An Unexpected Death in the Family…

Russ Rice, a Veterinarian from Broken Bow, Nebraska, did not expect today to be the beginning of a saga that made him consider E. coli – certain STEC subsets, in particular – in a different way. He stood still as he observed the crew begin to pull some young female cows from a pen of 170 other heifers. Rice and his crew chose the cows based on their general demeanor and appearance, carefully selecting those that seemed to be lethargic, sick, or acting abnormally.

Today, he had noticed a number of heifers he felt were in need of respiratory disease treatment.

As the crew pulled the cows, Rice “noted that some bloody stools were present in the containment pen.” As a result, he also treated the animals for coccidiosism, a parasitic disease of the intestinal tract that manifest as bloody diarrhea.

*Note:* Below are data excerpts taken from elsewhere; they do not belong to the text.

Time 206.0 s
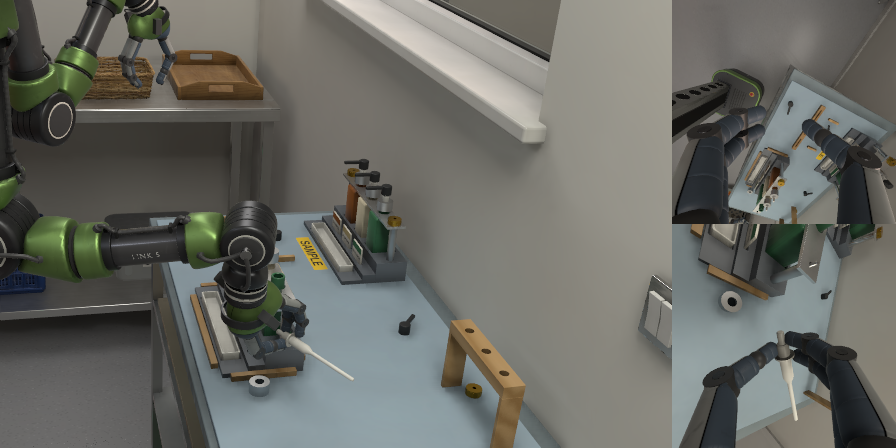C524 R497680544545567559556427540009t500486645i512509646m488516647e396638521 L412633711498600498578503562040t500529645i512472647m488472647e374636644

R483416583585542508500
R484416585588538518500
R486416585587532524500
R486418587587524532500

Despite the treatment, the cows’ bloody stools continued, and one of the animals died.

Rice examined the cow that died from what he had believed to be a fairly common intestinal ailment among young cattle. He immediately noticed abnormalities in the animal’s intestinal tract that were readily visible to the human eye.

He immediately submitted specimens from the heifer to the University of Nebraska diagnostic laboratory for testing.

…From an Unexpected Cause – Non-O157:H7 STEC (EHEC)

The test results came as more than a bit of a surprise: the laboratory found signs of attaching and effacing E. coli, and subsequently diagnosed the O165:H25 enterohemorrhagic, also known as Shiga toxin-producing (STEC) strain.

In humans, infections with some STEC serotypes “may result in hemorrhagic or nonhemorrhagic diarrhea, which can be complicated by” Hemolytic Uremic Syndrome (HUS), a potentially fatal complication that has the potential to lead to liver failure and death.

These specific STEC strains are known as enterohemorrhagic E. coli (EHEC) — EHEC strains are a subgroup of STEC with “high pathogenic potential for humans.”

Protecting the Herd

Rice recognized the need to take proactive measures to prevent the other heifers from contracting the potentially lethal disease. He added bovamine – essentially probiotics for cattle, or additional “good bacteria” to offset any STEC in the animals’ digestive tracts – to the cows’ food. He also decreased the amount of grain and increased the amount of hay the heifers were rationed each day.

A week following the change in diet, stool samples taken from the pen in question all tested negative for E. coli O165:H25.

At the same time, tests conducted on samples taken from the pen next to the one that had housed the E. coli-infected heifers tested positive for coccidia, the parasitic condition that Rice initially believed the animals infected with STEC had.

Rice drew two conclusions from the presence of coccidia in the adjacent pen:

First, he came to strongly suspect that coccidiosis initially infected the cows that later contracted E. coli O165:H25. The coccidiosis would essentially weaken the heifers’ immune system, making them more susceptible and less able to fight off the E. coli infection.

Second, Rice “also suggests that cases of STEC could be mistaken for coccidiosis, salmonella, BVD” (a diarrheal disease affecting bovine) or “other diseases” in the absence of laboratory diagnosis.

While his first conclusion helped explain the events of the past week or so, the second observation was more troubling. A potentially lethal strain of E. coli could easily be mistaken for a much more mundane condition. The second conclusion only led to more questions: how prevalent is this strain of E. coli? is it frequently detected in bovine? has it been detected in humans? how often is it tested for?…and the questions continued.

Future Ramifications

“Cattle feeders and veterinarians should keep an eye out for E. coli O165:H25, an STEC strain that can cause disease in cattle and potentially poses a food-safety hazard for humans.”

“The O165:H25 serotype,” Rice says, “is similar to E. coli O157:H7, and could be an emerging food-borne pathogen in cattle and beef.” He suggests that veterinarians include STEC in their list of differential diagnoses when they see enteric disease in feedlot cattle.”

Serotype O165 has now been associated with an outbreak in the Northwest US, and the complete whole-gene sequence for E. coli O165:H25 STEC was finally reported in December of 2015.

All that’s left to discover is how many other serotypes may be – or become – virulent to humans; and whether – or how much – they differ from O157:H7.